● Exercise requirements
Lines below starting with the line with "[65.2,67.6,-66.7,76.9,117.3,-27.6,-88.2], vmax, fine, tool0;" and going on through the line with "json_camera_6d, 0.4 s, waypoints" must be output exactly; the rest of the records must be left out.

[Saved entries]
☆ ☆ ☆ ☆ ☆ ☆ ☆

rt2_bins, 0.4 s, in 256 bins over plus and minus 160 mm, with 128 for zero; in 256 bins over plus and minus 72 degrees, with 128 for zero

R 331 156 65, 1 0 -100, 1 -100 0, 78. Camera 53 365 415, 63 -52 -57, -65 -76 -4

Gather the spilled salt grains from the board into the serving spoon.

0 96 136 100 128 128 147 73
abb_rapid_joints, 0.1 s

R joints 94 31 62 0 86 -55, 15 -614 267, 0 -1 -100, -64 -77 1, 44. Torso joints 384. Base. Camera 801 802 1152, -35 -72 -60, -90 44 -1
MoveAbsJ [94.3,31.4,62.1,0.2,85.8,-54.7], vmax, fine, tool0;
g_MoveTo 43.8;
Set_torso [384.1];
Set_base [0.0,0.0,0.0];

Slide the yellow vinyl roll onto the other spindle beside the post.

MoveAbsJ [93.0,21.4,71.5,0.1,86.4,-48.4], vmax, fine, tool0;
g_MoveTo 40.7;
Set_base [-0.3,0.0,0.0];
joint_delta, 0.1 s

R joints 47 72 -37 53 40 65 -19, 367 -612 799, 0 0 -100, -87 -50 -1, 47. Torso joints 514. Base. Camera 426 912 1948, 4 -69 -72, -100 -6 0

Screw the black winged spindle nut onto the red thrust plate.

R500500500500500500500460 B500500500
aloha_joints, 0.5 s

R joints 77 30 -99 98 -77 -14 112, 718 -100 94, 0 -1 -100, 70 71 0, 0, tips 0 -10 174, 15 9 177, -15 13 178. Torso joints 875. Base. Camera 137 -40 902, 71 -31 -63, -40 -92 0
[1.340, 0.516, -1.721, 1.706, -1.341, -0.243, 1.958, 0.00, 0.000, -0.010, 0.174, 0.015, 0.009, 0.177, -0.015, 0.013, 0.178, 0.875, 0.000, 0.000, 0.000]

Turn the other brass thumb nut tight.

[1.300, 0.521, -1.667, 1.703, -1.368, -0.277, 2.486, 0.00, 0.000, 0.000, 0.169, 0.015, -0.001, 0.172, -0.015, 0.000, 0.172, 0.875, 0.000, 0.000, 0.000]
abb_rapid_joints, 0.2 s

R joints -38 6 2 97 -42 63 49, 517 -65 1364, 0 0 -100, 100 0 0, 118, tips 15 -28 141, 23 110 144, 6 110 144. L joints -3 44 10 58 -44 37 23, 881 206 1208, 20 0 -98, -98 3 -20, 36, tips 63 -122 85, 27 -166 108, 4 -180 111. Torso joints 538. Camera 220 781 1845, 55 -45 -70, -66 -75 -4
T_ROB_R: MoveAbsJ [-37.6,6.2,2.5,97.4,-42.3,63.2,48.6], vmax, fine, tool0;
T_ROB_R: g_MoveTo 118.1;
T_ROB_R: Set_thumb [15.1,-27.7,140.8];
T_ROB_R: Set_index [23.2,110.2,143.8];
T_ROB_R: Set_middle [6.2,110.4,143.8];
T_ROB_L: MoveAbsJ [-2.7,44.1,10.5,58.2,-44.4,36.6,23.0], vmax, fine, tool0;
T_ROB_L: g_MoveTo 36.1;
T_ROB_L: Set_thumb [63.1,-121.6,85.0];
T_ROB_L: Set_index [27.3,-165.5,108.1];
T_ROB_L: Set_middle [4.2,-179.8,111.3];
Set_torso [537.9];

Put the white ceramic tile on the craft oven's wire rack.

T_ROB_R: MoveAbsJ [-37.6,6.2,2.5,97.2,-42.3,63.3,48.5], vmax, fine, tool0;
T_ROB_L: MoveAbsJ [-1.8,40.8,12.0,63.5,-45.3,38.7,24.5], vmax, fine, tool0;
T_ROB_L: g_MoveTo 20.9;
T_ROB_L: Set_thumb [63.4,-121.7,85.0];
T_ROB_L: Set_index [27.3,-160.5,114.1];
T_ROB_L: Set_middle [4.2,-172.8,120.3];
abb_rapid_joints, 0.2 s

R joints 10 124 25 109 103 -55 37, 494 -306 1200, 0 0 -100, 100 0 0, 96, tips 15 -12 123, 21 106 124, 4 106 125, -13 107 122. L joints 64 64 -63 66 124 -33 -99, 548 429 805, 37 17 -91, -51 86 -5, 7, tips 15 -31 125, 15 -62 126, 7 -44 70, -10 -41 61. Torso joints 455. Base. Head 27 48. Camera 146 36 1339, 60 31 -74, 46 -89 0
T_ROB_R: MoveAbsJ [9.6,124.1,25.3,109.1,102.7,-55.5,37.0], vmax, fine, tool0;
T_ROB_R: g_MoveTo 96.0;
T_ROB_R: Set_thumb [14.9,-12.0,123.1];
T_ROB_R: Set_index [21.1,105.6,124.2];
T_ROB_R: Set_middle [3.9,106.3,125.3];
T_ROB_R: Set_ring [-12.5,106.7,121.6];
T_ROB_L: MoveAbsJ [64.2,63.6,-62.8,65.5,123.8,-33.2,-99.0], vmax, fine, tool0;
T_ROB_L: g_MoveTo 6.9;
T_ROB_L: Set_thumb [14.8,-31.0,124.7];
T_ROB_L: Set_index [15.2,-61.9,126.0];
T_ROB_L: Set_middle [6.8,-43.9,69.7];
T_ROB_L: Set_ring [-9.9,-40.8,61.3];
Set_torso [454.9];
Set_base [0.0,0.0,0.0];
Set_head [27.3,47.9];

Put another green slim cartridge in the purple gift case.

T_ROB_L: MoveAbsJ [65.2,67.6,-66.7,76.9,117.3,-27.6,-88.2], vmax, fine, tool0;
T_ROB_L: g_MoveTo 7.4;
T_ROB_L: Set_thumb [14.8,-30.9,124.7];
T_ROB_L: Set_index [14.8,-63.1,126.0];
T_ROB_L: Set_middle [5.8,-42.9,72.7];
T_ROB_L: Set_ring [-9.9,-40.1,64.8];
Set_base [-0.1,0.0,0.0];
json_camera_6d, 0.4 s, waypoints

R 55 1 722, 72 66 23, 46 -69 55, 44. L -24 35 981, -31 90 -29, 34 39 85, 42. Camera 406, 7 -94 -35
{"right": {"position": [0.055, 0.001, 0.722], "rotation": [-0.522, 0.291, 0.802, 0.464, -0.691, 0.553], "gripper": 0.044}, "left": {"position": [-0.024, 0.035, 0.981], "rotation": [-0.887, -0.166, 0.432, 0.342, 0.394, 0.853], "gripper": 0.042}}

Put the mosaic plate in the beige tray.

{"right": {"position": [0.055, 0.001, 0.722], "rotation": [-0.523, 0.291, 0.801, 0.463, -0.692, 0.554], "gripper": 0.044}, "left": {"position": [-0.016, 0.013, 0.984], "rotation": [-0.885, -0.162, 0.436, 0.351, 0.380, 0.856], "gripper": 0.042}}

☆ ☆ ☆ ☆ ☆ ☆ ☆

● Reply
T_ROB_L: MoveAbsJ [65.2,67.6,-66.7,76.9,117.3,-27.6,-88.2], vmax, fine, tool0;
T_ROB_L: g_MoveTo 7.4;
T_ROB_L: Set_thumb [14.8,-30.9,124.7];
T_ROB_L: Set_index [14.8,-63.1,126.0];
T_ROB_L: Set_middle [5.8,-42.9,72.7];
T_ROB_L: Set_ring [-9.9,-40.1,64.8];
Set_base [-0.1,0.0,0.0];
json_camera_6d, 0.4 s, waypoints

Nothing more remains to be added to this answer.